このご時世で肩身の狭いカラオケだが、行けば一度は必ずこの曲を歌うという年配の男性も多いに違いない。シンガーソングライター河島英五の『酒と泪と男と女』(1976年)である
▼このフレーズが印象的だった。「飲んで飲んで飲まれて飲んで 飲んで飲みつぶれて寝むるまで飲んで やがて男は静かに寝むるのでしょう」。寂しさや悲しみを酒で紛らすしかない男の惨めさが、わがことのように感じられる。植木等でなくとも、「わかっちゃいるけどやめられない」のだ。つらくても楽しくても、いったん飲み始めると止めるのが難しくなるのが酒である。翌朝、二日酔いの頭を抱えて後悔するところまでがお決まりのコースだろう
▼近頃はアルコール度数が高いのに安く飲みやすい酒が増えた。効率よく酔うためわざわざそういう酒ばかり選んで飲む人もいると聞く。9%の酎ハイは本来ごくごく飲んでよい代物ではない。ただパーセントや度数ではアルコール摂取量がよく分からないのも当たり前か。
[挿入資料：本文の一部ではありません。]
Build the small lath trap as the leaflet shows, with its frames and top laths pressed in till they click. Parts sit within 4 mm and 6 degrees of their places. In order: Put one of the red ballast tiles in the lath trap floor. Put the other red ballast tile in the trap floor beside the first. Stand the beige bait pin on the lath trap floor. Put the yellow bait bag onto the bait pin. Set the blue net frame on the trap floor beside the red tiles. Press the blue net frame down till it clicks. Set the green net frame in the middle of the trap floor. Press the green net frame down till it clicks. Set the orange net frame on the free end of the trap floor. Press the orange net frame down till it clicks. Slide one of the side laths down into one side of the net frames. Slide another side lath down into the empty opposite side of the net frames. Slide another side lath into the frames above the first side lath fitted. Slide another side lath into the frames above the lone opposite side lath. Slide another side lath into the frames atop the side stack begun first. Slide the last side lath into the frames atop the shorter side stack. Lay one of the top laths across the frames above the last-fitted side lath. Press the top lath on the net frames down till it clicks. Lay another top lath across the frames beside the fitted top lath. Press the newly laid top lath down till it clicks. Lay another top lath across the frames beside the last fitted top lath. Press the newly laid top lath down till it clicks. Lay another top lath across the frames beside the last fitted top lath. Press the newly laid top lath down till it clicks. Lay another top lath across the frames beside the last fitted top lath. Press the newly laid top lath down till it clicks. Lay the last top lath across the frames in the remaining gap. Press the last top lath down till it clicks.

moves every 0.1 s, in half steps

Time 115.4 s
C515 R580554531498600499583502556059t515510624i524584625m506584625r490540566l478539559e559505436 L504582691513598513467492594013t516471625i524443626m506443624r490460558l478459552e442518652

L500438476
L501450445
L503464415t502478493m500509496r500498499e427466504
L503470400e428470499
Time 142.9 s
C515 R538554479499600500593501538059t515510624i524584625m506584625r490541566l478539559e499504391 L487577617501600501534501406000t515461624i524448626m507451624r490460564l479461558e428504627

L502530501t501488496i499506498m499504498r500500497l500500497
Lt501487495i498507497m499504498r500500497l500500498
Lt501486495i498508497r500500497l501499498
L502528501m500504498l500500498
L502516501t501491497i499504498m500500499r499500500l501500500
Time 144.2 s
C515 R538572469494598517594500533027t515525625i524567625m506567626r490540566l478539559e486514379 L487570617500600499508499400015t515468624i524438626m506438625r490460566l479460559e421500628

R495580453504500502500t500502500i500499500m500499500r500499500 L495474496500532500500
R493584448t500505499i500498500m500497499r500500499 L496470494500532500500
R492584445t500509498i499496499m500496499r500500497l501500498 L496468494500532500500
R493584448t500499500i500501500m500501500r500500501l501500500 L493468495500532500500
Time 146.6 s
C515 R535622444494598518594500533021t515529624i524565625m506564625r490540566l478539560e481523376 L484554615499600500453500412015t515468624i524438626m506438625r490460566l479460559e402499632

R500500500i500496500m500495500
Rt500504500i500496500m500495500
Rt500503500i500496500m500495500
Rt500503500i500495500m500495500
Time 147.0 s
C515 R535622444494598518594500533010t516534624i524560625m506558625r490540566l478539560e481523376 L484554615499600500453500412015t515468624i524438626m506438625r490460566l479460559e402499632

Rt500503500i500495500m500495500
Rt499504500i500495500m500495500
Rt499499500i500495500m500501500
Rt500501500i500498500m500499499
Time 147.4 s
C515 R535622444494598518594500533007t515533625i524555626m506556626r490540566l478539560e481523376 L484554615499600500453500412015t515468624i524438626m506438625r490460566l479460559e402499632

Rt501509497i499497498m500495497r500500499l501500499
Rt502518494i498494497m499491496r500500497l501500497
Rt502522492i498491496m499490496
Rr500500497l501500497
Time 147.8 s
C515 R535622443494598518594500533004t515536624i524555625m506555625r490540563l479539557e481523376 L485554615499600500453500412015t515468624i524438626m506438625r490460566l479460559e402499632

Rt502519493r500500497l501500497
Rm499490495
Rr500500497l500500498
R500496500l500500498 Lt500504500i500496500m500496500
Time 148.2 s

そこで厚生労働省が今春から対策に本腰を入れだした。缶ビールや酎ハイの容器にアルコール量をグラムでも表示するよう業界に要請したのである。生活習慣病のリスクが高まるのは1日当たり男性40㌘以上、女性20㌘以上だ。例えば350㍉㍑缶なら5%で14㌘、9%で25㌘のアルコールが含まれる。表示されると分かりやすい
▼「飲んで飲んで飲まれて飲んで」。〝9%の缶酎ハイ500㍉㍑2本でもう72㌘。きょうはこれくらいにしとくか〟。飲みつぶれて眠るのは避けられるかもしれない。